If we are to believe that mass/matter are just another form of energy then decomposition would imply the recycling of energy from one form into another. Look at a plant that converts energy from the sun and through photosynthesis this is converted into biomass. Eventually this biomass will be lost from the plant through senesence, old age etc and now the soil organisms begin to convert this into energy into forms which they then can use for their own growth (or, in other words, to add biomass to themselves). In the process they mobilize other matter which the plant can then absorb through the roots and utilize for its own purposes, ie further growth. And so on this process continues for infinity. Now in a hypothetical system where the above process occurs, energy from the sun is continuously converted into biomass by a plant. On earth some of this energy would be lost as heat/respiration etc but apart from the energy needed to convert the energy from the sun into biomass nothing from the system is lost. That is so long as there is energy coming from the sun a plant, and everything relaint upon it, would just continue to grow and grow and grow. There is an unlimited amount of nutrients, water etc available to the system so, in essence, there is no limiting factor to growth. At this stage I would like to add that the plant cannot die, as a whole, but individual components of it can. That is, leaves, branches, roots etc die but the plant as a whole does not. Given this, the plant cannot reproduce either. The soil organisms can and do die and they can and do reproduce. So, hopefully, I have set up a hypothetical inertial system where this system is in continual motion where the external force is the sun and there is no friction (ie, there are no limits to growth). Now let us say that another element miraculously appears in the system and this is a human. This is not the modern destructive human but rather a mere passive observer that sits and watches this hypothetical inertial system in action. Although this human is passive it is subject to the law of aging as we know it. So, over time, this human slowly but surely disintegrates/melts/decomposes/dissolves into the nothingness whence it came. This human is in a continual motion of decomposition where the external force acting on it is this mysterious law of aging and there is no friction to prevent from completely wasting away.

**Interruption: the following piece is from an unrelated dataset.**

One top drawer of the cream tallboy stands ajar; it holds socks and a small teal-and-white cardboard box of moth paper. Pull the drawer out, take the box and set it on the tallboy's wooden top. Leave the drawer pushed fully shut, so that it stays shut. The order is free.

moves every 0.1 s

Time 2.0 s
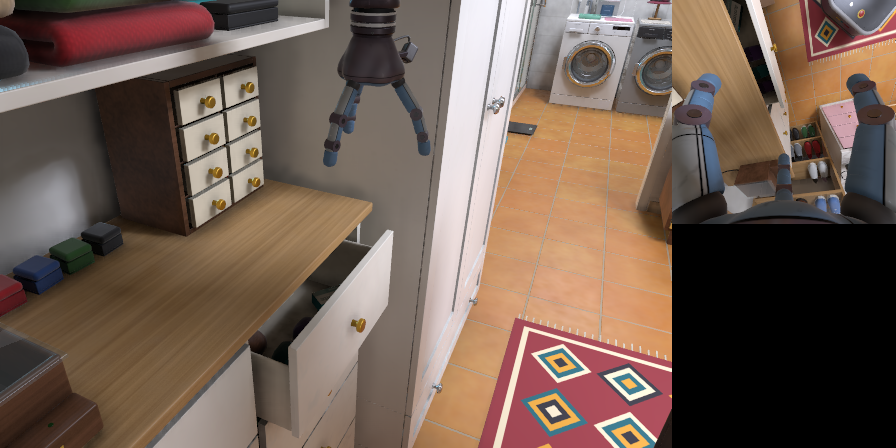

So, returning to my original question (at last you're probably thinking!), would this be regarded as a form of inertia?

Your insights are much appreciated.
Michael Forster wrote: Dear Mic:

Seems to me, for inertia to proceed, there has to always be an
initial impulse, a cause. A process may continue indefinitely
under the laws of inertia, providing there is absence of
friction -- but your illustrations appear to invoke the presence
of many more factors than are superficially apparent, or am I
wrong ?

As a matter of observation the decomposition of matter, seems
always to provide "food< for further growth. Consider the facts
of digestion in the human body, as an instance. How else do
foods and water provide new structural bases for bodily
maintenance and repair except through the innate intelligence of
billions of disparate cells, and who or what guides or instituted
that. Our of the apparent contamination of chyle new sustenance
is continually extracted.

All forces have cause and all trace back to an impulse starting
on some plane other than the physical. This is what the astral,
the pranic and the kamic divisions illustrate and imply. At
least that is how I understand it.

Best wishes,


-----Original Message-----
From: Mic Forster []
Sent: Wednesday, February 27, 2002 12:58 PM
Subject: Theos-World Inertia

Would the following be regarded as a form of inertia?

Litter on a forest floor decomposing at a certain rate relative
to the aging of a human body.

That is to say they are both in uniform motion though are moving
at different rates. Though an external force can be applied to
the human body to let it age and eventually decompose at the same
rate as litter on a forest floor. Hence decomposition is just
another word for aging and vice-versa.